Josh Triplett josh at joshtriplett.org
Fri May 9 16:22:29 UTC 2014


On Fri, May 02, 2014 at 01:11:03PM -0400, Dave Jones wrote:
> On Fri, May 02, 2014 at 09:44:42AM -0700, Josh Triplett wrote:
>  
>  > Topics:
>  > - Kconfig, and avoiding excessive configurability in the pursuit of tiny
>  > - Optimizing a kernel for its exact target userspace.
>  > - Examples of shrinking the kernel
> 
> Something that's partially related here: Making stuff optional
> reduces attack surface the kernel presents. We're starting to grow
> more and more CONFIG options to disable syscalls. I'd like to hear
> peoples reactions on introducing even more optionality in this area.

I'd certainly like to see just about every syscall made optional, for
userspace that doesn't need it.  For specialized systems, that certainly
would decrease attack surface.  However, seccomp decreases attack
surface by the same amount, and for any except those specialized systems
that would make more sense, because the set of available syscalls can
then change with a simple policy change rather than a new kernel.

And this doesn't free us from the obligation to make all new APIs
secure against hostile userspace.

> I had a patch to make this particular syscall a cond_syscall, but then
> XFS ate my homework and I haven't had chance to revisit this.
> So, my questions are:
> - are there other obvious syscalls we could make optional without userspace
>   freaking out when they suddenly start getting ENOSYS ?

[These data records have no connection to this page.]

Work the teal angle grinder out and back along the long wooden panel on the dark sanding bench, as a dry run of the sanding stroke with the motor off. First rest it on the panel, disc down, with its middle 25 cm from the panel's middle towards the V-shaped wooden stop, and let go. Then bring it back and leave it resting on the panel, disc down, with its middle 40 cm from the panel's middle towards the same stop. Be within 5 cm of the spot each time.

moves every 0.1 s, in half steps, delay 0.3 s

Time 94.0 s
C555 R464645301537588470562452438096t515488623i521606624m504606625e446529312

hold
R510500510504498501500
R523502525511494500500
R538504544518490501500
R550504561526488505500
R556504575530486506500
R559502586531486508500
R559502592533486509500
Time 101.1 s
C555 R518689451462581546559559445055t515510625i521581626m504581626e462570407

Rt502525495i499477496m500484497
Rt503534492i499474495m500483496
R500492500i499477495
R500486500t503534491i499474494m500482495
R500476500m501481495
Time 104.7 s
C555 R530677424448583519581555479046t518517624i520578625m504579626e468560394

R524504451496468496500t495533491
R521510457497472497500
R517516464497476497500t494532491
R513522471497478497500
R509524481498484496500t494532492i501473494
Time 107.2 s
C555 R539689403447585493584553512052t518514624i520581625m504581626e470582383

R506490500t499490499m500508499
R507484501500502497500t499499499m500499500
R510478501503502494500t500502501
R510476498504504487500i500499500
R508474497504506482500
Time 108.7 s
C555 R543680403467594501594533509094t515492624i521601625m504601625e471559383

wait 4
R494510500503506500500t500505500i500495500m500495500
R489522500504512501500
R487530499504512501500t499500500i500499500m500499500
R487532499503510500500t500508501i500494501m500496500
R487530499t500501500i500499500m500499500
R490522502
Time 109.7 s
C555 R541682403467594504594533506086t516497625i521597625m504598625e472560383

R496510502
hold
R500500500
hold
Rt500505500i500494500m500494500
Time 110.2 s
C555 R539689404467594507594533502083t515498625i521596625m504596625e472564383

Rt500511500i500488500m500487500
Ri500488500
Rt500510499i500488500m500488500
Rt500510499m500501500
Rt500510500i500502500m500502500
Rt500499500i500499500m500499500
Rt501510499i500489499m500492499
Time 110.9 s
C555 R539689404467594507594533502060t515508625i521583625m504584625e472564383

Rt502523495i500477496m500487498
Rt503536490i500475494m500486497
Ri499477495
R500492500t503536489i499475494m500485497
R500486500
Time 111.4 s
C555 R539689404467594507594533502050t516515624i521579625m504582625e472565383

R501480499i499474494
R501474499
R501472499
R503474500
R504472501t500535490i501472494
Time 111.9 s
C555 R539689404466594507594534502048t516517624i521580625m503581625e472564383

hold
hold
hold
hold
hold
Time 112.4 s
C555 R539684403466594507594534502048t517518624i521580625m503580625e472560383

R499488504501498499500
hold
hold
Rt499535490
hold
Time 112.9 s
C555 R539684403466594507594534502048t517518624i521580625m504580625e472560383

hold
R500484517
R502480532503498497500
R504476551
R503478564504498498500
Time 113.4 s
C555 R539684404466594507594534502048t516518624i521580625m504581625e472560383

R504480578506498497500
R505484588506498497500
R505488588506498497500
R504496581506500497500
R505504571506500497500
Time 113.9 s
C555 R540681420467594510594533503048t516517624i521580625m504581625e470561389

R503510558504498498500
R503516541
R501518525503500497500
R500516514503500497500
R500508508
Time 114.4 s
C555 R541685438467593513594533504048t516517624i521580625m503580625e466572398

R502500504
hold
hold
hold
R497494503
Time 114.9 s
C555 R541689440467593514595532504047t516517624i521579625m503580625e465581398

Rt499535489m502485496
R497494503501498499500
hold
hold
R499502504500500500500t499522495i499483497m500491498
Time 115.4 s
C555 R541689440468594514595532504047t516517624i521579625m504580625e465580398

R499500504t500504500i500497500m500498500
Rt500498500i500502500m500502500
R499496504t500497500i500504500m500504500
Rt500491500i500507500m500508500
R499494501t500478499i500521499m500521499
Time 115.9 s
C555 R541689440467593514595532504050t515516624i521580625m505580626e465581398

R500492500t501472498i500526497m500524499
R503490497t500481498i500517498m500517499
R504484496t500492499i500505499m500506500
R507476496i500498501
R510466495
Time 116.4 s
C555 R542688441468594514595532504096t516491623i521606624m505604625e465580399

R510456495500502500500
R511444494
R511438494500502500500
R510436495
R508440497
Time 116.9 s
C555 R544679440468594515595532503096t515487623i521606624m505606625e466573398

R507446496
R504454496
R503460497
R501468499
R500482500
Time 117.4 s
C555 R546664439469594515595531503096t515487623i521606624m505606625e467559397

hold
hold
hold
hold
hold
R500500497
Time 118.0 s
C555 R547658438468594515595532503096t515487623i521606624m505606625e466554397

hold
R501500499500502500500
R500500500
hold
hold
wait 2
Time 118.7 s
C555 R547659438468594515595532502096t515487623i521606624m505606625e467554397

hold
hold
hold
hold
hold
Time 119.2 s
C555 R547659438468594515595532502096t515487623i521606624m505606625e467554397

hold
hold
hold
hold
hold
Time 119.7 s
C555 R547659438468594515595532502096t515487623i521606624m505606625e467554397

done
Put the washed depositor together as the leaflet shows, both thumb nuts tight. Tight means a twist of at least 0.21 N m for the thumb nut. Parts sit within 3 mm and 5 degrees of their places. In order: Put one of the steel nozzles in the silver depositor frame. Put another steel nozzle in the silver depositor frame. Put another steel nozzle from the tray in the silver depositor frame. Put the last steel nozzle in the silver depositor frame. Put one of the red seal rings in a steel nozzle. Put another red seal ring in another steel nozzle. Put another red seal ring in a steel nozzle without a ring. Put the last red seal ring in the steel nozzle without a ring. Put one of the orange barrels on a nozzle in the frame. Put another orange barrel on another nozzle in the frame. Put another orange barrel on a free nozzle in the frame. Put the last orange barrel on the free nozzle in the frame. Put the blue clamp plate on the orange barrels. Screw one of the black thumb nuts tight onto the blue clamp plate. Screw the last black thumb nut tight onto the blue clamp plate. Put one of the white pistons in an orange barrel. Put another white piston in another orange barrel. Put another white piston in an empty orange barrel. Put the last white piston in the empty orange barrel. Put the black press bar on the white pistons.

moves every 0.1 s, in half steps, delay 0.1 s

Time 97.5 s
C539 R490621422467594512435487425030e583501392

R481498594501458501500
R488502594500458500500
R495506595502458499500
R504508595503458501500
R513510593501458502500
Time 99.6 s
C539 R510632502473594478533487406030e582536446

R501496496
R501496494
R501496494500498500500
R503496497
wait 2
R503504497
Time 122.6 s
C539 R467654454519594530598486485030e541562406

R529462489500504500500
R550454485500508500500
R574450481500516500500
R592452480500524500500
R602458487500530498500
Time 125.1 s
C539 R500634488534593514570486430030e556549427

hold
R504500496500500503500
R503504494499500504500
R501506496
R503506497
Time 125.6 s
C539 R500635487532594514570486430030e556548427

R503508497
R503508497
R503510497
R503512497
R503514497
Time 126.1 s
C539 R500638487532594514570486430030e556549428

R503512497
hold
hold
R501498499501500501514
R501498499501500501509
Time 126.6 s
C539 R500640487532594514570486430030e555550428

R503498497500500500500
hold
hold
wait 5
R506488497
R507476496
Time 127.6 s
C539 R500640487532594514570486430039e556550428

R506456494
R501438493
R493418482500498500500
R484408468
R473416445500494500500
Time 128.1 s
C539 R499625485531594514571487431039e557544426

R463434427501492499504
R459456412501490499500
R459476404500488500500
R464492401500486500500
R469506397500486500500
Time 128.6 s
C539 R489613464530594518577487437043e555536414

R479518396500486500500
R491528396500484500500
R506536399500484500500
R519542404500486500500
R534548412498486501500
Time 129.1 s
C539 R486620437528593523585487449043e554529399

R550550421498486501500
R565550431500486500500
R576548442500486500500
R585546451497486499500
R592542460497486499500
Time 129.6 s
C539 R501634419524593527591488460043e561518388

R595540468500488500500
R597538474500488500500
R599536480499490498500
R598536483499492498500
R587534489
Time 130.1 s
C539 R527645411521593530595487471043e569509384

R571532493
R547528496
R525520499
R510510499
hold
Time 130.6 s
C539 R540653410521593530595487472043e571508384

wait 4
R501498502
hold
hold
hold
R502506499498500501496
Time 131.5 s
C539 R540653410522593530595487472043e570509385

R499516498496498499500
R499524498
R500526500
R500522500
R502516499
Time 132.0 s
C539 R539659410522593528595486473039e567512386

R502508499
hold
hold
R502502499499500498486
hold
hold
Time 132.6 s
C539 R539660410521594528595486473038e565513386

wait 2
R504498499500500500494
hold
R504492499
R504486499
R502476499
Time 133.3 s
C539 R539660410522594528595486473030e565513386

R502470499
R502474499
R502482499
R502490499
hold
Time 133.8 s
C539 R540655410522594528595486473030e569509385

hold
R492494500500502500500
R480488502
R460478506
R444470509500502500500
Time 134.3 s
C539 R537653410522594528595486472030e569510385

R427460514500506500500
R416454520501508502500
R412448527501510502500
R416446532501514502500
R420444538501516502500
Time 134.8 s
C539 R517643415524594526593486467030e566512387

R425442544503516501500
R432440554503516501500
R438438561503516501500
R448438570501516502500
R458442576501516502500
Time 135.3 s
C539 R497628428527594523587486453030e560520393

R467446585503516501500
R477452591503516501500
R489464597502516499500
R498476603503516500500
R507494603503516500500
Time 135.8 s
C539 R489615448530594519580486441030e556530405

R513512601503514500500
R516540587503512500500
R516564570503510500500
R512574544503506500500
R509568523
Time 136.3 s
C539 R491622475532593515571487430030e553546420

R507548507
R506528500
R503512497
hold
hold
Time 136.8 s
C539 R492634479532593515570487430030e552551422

I've attached a complete list of the syscalls from
include/linux/syscalls.h that do not appear in kernel/sys_ni.c, and thus
always exist.  (syscalls.h notably does not include all the
arch-specific syscalls, some of which might make sense to leave out as
well.)

Of those, a few classes of syscalls that seem obvious, for various
classes of specialized or legacy-free systems:

- For any syscall updated to have a foo2, foo3, etc, a single config
  option to leave out all the older versions would make sense, to go
  with userspace that never calls the older versions.
- Likewise, the non-64 file calls.
- Likewise, sys_old*
- splice/vmsplice/tee.
- sys_*sync*
- sys_clock_* and any other time functions.
- sys_sched_*
- All signal-related syscalls
- rlimit syscalls
- sys_*xattr*
- sys_nice
- sys_cap{get,set}
- fadvise, fallocate, readahead, etc.
- uid/gid functions.
- ioperm/iopl
- ptrace
- sendfile
- times
- utimes and company

> - how much configurability here is too much ?
>   r_f_p was an obvious candidate because it's.. well, nasty.  Some of the
>   more straightforward syscalls may not be such a big deal, but then we
>   have CONFIG's for kcmp and other 'simple' syscalls already..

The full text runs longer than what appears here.